7- Sporun bırakılması

Düzenli egzersiz yada profesyonel spor yapanların metabolizması hızlı kalori yakılmasına uyum sağladığından herhangi bir sebeple sporun bırakılması daha evvel yakılabilen kalorilerin vücutta yağ olarak birikmesine, dolayısıyla obeziteye, ardından da diyabete yol açabiliyor. Bu nedenle profesyonel sporcuysanız ve aktif spor yaşamını bitirdiyseniz düzenli egzersizlerle sağlığınızı korumaya dikkat edin.

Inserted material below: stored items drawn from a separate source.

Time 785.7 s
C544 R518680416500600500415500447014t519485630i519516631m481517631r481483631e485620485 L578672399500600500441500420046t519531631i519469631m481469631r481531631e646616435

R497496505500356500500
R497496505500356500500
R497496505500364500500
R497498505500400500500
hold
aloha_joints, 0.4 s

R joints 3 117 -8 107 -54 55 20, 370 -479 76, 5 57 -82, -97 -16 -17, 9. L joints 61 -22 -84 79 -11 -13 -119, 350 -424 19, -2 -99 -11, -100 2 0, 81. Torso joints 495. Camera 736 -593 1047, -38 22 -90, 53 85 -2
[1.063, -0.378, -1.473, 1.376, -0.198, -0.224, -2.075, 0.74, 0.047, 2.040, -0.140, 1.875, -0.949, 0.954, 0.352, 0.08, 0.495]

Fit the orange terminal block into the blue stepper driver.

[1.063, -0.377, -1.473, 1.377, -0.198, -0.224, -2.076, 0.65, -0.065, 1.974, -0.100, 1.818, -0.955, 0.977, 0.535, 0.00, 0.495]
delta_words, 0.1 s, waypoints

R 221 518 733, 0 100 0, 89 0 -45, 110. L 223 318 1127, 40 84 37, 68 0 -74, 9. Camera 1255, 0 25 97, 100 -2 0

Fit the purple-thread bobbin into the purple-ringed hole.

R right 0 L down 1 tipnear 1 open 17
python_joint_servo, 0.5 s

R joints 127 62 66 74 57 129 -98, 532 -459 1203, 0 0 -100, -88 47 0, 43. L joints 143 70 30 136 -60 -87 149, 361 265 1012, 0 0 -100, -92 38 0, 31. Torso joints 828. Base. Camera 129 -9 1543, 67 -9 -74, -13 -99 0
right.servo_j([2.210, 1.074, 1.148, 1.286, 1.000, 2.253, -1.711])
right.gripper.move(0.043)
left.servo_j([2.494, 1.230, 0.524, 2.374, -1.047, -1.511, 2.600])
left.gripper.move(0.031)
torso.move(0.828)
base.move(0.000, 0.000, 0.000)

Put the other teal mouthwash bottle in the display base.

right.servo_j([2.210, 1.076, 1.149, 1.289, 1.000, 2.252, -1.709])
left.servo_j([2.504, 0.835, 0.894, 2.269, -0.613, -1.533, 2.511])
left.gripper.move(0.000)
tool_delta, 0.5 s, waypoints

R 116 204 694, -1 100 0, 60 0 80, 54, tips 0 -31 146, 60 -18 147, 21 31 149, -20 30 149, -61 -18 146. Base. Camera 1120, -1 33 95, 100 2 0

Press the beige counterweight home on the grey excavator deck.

8- Çocukluk çağı obezitesi

Çocukluk ve ergenlik döneminde fast-food tarzı beslenme, bol miktarda tüketilen şekerli gıdalar ve hareketsizlik nedeniyle çok kolay kilo artışı olabiliyor. Çocukların ilk beslenme alışkanlıkları aile içinde oluştuğundan doğru örnek olmak, sağlıklı beslenme alışkanlığı kazandırmak ve spora teşvik etmek çok önemli. Ailesinde kiloya eğilim, obezite, diyabet ya da kalp-damar hastalıkları bulunan çocukların risk grubunda olduklarını unutmamak gerekiyor.

9- Sık gebelik

Sık gebelik, değişen hormon düzeyleri nedeniyle annenin metabolizmasını zorlayan bir unsur olduğundan, metabolizması yatkın olan bireyleri diyabete taşıyabiliyor. Gebelikte şeker yükselmesi yani gebelik diyabeti riski daha da artırıyor.

10- Genetik Yatkınlık

Diyabette genetik yatkınlık da önemli bir unsur. Eğer ebeveynlerden biri 50 yaşından sonra diyabete yakalanmışsa risk yüzde 7, daha erken yaşta diyabete yakalanmışsa risk yüzde 15’i buluyor. Hem anne hem baba diyabetik ise risk yüzde 50’ye yükseliyor. Ancak sağlıklı yaşam tedbirleri ile bu riski azaltmak mümkün. Bunun tam tersi de geçerli. Ailesinde diyabet olmayan obez ve hareketsiz bir kişinin diyabet riski yükseliyor.